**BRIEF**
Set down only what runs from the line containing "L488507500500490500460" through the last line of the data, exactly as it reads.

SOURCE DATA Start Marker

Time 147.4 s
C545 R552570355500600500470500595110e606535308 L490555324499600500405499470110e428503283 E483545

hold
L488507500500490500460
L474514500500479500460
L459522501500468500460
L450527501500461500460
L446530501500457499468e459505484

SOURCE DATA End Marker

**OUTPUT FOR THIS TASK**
L488507500500490500460
L474514500500479500460
L459522501500468500460
L450527501500461500460
L446530501500457499468e459505484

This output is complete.